Godzhello E A, Gallinger Iu I, Khrustaleva M V, Evdokimova E V, Khodakovskaia Iu A
Khirurgiia (Mosk). 2013(2):97-104.
Authors analyze their 25-year experience of endoscopic treatment of benign cicatrical strictures of esophagus and esophageal anastomotic strictures. Special attention is paid to technical aspects of bouginage of critical (diameter up to 2 mm) and substantial (3-5 mm of esophagus lumen) esophageal strictures.

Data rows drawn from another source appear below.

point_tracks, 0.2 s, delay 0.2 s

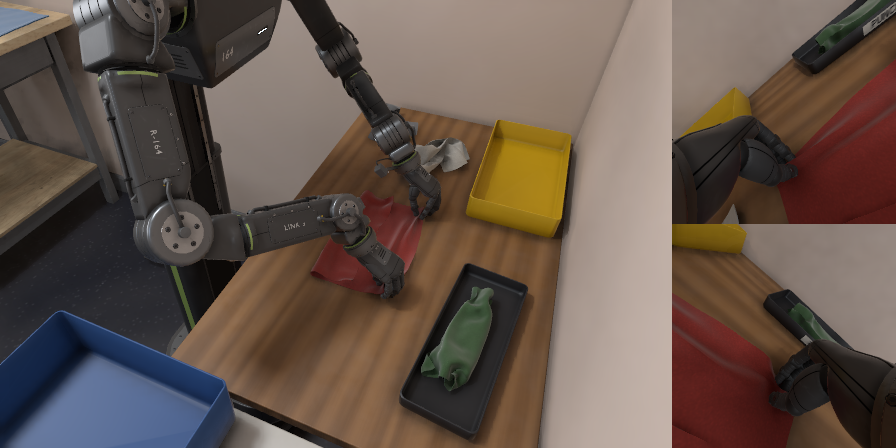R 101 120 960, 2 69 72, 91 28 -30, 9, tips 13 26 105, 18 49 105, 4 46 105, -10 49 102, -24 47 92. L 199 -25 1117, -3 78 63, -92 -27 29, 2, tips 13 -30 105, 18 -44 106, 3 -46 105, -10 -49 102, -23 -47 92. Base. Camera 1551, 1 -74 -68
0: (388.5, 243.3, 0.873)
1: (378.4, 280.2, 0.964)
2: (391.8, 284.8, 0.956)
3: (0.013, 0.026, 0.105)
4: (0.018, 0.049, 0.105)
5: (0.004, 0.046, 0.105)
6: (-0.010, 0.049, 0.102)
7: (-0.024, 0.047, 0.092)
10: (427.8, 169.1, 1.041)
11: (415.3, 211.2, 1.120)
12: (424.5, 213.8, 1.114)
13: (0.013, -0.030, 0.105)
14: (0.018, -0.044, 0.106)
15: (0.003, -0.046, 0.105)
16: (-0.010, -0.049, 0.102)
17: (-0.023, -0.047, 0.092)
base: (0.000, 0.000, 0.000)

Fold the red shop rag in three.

The advantages of the bouginage in comparison with balloon dilatation are substantiated. Basic principles of jatrogeny prevention are formulated, together with demonstration of complications, caused by too long stenting of the esophagus. The important role of planned sustaining bouginage for restenosis prevention is marked. Treatment tactics by excessive long esophagus strictures is defined.
作者分析了他们25年来内镜治疗食管良性瘢痕性狭窄和食管吻合口狭窄的经验。特别关注了食管临界性(直径达2毫米)和实质性(食管腔3至5毫米)狭窄的探条扩张技术方面。证实了探条扩张相对于球囊扩张的优势。阐述了预防医源性损伤的基本原则,并展示了因食管支架置入时间过长而导致的并发症。强调了计划性维持探条扩张在预防再狭窄方面的重要作用。明确了过长食管狭窄的治疗策略。